Пленник почувствовал, что за это можно зацепиться и вымолить прощение. Сделав скорбное лицо, он жалостливо заверещал:
– Нет, Тимофей Игоревич. Только на днях прибыл, ещё не обвыкся.
– Откуда?
– Из Белых Вод. Деревеньки…
– Я знаю, что такое Белые Воды! – грубо осёк его глава столицы. – Ты оттуда родом?
– Нет.
– Откуда ты пришёл в деревню?
Антон на мгновение задумался, не зная, как именно лучше ответить на вопрос.
– Недалеко от границы восточной был, – уклончиво сообщил он. – Потом к Радони двинул. Скитаюсь, одним словом! – и тем же тонким голоском продолжил увещевать: – Прости меня, ради Владыки! Отпусти, буду тише мыши сидеть, больше никогда обо мне не услышишь!
Посадник встал. С глухим стуком опустив кубок на стол, он медленно подошёл к Антону.
– А как же ты, вошь, в город-то попал? Ты, может, зодчий или целитель?
– Коли тебе надобно – кем угодно стану, хоть зодчим, хоть знахарем, хоть езистом! Только отпусти, а?

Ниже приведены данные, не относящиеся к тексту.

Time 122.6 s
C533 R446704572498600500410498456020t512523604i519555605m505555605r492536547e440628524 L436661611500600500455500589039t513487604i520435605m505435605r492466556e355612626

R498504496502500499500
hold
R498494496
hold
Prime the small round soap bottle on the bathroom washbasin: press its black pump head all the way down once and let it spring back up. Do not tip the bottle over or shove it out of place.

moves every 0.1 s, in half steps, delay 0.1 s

Тимофей взмахнул могучей рукой и несильно ударил пленника по уху. Однако даже такой оплеухи хватило, чтобы тот едва удержался на ногах. Голова мужчины сильно качнулась в сторону, в ушах зазвенело.
– Ты, сука, будешь шутки шутить? – зло процедил посадник. – Ты как в столицу попал?
От удара плащ Антона съехал, и взгляд цепких глаз Первого наместника упал на отвратительный белый шрам, протянувшийся от уха до уха.
– Понятно, пёс, чем ты на границах занимался.
Подняв глаза на довольного Прохора, внимательно наблюдающего за экзекуцией, он скомандовал:
– А ну, выйдите все отсюда!
– В-выйти? – не понял тиун.
– Да, вы все! Оставьте нас наедине.
– Но…
– А ну, живо пошли вон!
Стражники и Прохор тут же исчезли за дверями, растворившись в темноте коридора. Проводив их взглядом, Тимофей, вернувшись в кресло, продолжил допрос:
– Как звать?
– Антоном.
В ушах пленника всё ещё стоял звон после удара.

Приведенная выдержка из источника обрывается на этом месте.